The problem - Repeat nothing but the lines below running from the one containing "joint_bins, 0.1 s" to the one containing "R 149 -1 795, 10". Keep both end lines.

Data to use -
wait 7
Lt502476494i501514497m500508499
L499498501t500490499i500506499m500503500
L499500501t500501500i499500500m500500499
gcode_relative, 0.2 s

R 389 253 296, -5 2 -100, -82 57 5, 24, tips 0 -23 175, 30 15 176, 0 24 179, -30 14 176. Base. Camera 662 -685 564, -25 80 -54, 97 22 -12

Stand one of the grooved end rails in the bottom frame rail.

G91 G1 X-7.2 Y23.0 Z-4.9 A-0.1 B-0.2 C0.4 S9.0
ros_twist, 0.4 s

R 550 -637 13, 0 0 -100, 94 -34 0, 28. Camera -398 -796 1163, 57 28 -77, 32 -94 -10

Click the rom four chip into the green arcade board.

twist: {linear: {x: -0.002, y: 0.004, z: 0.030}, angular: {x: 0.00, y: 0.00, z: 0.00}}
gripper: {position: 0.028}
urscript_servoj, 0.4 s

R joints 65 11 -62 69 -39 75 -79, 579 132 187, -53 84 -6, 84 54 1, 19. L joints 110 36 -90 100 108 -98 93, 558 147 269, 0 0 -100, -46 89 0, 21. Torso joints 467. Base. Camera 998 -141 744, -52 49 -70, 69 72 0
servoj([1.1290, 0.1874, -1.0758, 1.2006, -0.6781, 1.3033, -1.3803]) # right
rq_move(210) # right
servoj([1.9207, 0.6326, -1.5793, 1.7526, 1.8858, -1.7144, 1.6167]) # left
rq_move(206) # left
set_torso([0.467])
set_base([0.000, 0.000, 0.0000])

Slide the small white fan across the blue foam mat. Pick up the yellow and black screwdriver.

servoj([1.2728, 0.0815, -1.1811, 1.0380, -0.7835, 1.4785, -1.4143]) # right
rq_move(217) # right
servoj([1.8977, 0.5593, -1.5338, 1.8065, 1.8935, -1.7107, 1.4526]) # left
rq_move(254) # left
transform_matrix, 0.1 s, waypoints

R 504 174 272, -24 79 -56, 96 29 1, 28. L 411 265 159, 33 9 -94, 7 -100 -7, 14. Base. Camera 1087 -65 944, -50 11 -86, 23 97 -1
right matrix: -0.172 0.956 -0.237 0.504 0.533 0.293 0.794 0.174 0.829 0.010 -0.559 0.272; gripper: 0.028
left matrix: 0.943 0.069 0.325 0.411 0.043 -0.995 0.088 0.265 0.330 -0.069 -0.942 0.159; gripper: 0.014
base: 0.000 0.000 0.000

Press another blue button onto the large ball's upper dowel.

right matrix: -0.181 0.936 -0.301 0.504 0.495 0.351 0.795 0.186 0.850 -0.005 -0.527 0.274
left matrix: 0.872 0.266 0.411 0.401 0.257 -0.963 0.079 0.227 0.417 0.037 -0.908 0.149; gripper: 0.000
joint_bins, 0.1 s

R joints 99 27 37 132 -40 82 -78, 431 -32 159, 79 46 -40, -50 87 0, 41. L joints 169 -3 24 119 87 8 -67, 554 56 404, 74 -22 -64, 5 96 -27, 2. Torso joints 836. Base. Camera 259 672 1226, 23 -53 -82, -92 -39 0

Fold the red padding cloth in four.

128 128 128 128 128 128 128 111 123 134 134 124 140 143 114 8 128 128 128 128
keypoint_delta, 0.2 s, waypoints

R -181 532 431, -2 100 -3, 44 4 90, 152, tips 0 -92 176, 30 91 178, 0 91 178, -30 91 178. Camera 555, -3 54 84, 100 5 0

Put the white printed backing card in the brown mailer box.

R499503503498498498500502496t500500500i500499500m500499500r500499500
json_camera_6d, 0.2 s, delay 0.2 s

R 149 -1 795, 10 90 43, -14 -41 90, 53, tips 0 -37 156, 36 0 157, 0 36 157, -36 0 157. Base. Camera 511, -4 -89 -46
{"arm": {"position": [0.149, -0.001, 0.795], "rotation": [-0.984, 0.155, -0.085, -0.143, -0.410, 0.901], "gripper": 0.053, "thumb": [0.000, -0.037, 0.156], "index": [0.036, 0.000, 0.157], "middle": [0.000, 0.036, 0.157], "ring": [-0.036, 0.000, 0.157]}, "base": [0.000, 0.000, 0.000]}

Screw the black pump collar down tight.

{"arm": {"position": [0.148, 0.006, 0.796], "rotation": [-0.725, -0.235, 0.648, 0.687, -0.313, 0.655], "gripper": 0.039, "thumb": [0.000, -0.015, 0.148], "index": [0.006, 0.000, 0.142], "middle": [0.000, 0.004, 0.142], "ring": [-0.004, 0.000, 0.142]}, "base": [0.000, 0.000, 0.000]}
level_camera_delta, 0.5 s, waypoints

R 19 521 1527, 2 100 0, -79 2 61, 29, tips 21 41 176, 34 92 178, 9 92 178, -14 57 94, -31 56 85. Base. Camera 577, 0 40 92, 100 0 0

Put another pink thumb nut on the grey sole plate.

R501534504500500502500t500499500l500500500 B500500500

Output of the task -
joint_bins, 0.1 s

R joints 99 27 37 132 -40 82 -78, 431 -32 159, 79 46 -40, -50 87 0, 41. L joints 169 -3 24 119 87 8 -67, 554 56 404, 74 -22 -64, 5 96 -27, 2. Torso joints 836. Base. Camera 259 672 1226, 23 -53 -82, -92 -39 0

Fold the red padding cloth in four.

128 128 128 128 128 128 128 111 123 134 134 124 140 143 114 8 128 128 128 128
keypoint_delta, 0.2 s, waypoints

R -181 532 431, -2 100 -3, 44 4 90, 152, tips 0 -92 176, 30 91 178, 0 91 178, -30 91 178. Camera 555, -3 54 84, 100 5 0

Put the white printed backing card in the brown mailer box.

R499503503498498498500502496t500500500i500499500m500499500r500499500
json_camera_6d, 0.2 s, delay 0.2 s

R 149 -1 795, 10 90 43, -14 -41 90, 53, tips 0 -37 156, 36 0 157, 0 36 157, -36 0 157. Base. Camera 511, -4 -89 -46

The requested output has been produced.